108 Cal.App.5th 1203
Cal. Ct. App.2025Background
- Defendant Antoine Leon Richardson was convicted by a jury of being a felon in possession of a firearm and ammunition, and for misdemeanor exhibiting a concealable firearm in public, following an incident in Lancaster, California in September 2022.
- Richardson had a prior felony record, including convictions for willful infliction of corporal injury and two counts of vehicle theft.
- During the 2022 incident, Richardson threatened a woman at a liquor store and brandished a firearm at her. Later, a search of his home revealed ammunition but no firearm; Richardson admitted ownership of the ammunition and brandishing the gun.
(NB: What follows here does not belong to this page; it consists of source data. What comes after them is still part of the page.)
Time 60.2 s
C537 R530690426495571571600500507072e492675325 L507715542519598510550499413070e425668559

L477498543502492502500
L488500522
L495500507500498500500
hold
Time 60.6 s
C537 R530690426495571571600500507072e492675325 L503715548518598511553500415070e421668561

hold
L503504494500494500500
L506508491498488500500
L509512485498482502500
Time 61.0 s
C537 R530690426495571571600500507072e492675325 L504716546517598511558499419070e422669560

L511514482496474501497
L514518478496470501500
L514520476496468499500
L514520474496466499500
- The trial court sentenced Richardson to three years and eight months for the felon-in-possession charges and a concurrent term for exhibiting the firearm.
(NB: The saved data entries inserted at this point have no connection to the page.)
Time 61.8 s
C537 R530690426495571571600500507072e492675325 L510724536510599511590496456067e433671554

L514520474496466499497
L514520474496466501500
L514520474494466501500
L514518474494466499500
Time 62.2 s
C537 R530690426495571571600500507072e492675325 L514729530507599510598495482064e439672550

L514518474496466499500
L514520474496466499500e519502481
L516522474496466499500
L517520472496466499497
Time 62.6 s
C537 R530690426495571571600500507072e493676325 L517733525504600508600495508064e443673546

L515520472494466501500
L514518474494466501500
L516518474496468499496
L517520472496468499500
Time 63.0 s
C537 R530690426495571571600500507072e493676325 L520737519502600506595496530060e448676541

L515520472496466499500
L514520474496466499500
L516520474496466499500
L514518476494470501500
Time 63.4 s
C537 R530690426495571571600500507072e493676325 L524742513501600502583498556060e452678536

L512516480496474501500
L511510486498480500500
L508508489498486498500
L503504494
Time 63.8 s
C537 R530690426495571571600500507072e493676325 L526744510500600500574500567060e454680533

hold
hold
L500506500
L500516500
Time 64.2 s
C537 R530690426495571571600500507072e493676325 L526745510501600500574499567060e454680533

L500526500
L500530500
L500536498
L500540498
- Richardson appealed, challenging the constitutionality of California's felon-in-possession statutes under the Second Amendment, and argued that multiple sentences violated Penal Code section 654.
Issues
| Issue | Richardson's Argument (Appellant) | State's Argument (Respondent) | Held |
|---|---|---|---|
| Constitutionality of felon-in-possession statutes | Statutes facially unconstitutional under Second Amendment, citing Bruen | Statutes are constitutional under Supreme Court precedent and tradition | Statutes are facially constitutional |
| Sufficiency of evidence for felon-in-possession charges | Statutes should be interpreted to not apply to non-violent felonies | Richardson indisputably possessed firearm/ammo as felon | Conviction supported by evidence |
| Multiple sentencing under Penal Code section 654 | Exhibiting and possession charges should be considered same act/objective | Separate acts/objectives justify multiple punishments | Multiple sentences permitted |
| Precedential value of Ninth Circuit’s Duarte decision | Duarte compels unconstitutionality finding | Duarte vacated; not binding, distinguishable, not a facial challenge | Duarte not followed |
Key Cases Cited
- District of Columbia v. Heller, 554 U.S. 570 (U.S. 2008) (recognized individual Second Amendment rights, limited by longstanding prohibitions on possession by felons)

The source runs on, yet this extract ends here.